Monday, April 5, 2010

Dudes of all Ages

There can be no greater way to illustrate just how far you have fallen into middle aged family'dom than to take your graying at the temples husband to Florida during spring break. A man who once thought of spring break as an all night drive to South Padre with 17 of his best friends (not one of which I have ever met or heard of apart from this story), a spur of the moment trip where the packing consisted of one large cooler, a pair of swim trunks and "dude, we'll buy whatever else we need there".

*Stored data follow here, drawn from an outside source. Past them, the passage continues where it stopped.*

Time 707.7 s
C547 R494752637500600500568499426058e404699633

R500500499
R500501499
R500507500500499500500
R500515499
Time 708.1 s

This spur of the moment trip was two months in the planning. There were two pieces of luggage, five canvas bags, three overnight stays en route, anti nausea medicine, coloring books, sticker books, and Jack's favorite, books on CD, but no movies. Three days down, two days back, and hours and hours of Frances, Paddington Bear, Madeline, Frog and Toad and Jack's personal favorite, Wiggleworms, "if all of the raindrops were lemon drops and gumdrops...".

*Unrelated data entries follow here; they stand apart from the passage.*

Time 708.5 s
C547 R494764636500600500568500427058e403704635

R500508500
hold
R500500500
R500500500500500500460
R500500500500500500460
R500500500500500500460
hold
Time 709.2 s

This crazed spring break'er now walks to the beach with a bag over his shoulder large enough to pass as luggage on most European trains. This is a man carrying a beach umbrella, four towels, two sand buckets, two shell scooping nets, assorted digging utensils, two pairs of goggles, 17 varieties of sun block, two boxes of raisins, numerous crackers, extra sunglasses, sandals, two swimming shirts, and one soccer ball, but not one Bud Light. Please, he's matured, he now buys Sam Adams from the tiki hut, along with two virgin strawberry daiquiris, "umbrellas, yes please".

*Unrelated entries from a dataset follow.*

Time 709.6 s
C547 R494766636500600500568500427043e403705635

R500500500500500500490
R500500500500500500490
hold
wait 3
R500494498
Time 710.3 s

This slap in the face was tempered only by the discovery of the DBs, two dads similar in age, both receding at the hairline, dressed in alma mater visors and brightly colored flowered long shorts. One wore a shirt that said "You haven't been pucked until you've been Fudpucked", the other, quite simply, "I Like Beer". Standing for hours, feet in the water, they stood smoking and drinking who knows what from large plastic Fudpuck cups, seemingly oblivious to the family swirling about their feet. Able to crack their secret code, Jack and I watched as they nodded and grinned like 12 year old boys each time a pack of young bikini clad spring break girls walked past, ignoring them completely. The DBs, having spent the last twenty years perfecting the Cool Dude on the Beach High Five, raised their non plastic cup holding hands to slap each other high, celebrating, we can only imagine, their not being arrested for leering.

The college dudes appeared each day just as we were just packing to leave the beach, five of them, in various stages of recovery from whatever bus may have hit them the night before. Chairs lined up, save the one guy who never got a chair, ready to whistle at whatever young female form crossed their path. Whistle, yes, they did, painfully they whistled, most of them too dried up to make much sound. Thankfully by 2:00, when they surfaced, they were ready to start the process once again, and so dragged with them an enormous cooler full of Miller Lite, but apparently not one bottle of sunblock. What appeared on Day Two was not simply five hungover soon to be suburban dads, but five bright red and crispy versions of what appeared the day before, alma matter visors and common sense clearly distributed at graduation and not a minute before. From the shelter of his bright blue beach umbrella Jack smiled, whistling along, "if all of the snowflakes were candy bars and milkshakes...".

Confident that he is happy to have traded the 17 friends in the Chevy Nova for the three of us and our well stocked family car, we head to the beach for spring break. Although next year he might want to be more suitably attired, that "I Like Beer" t-shirt might be just the thing for Father's Day.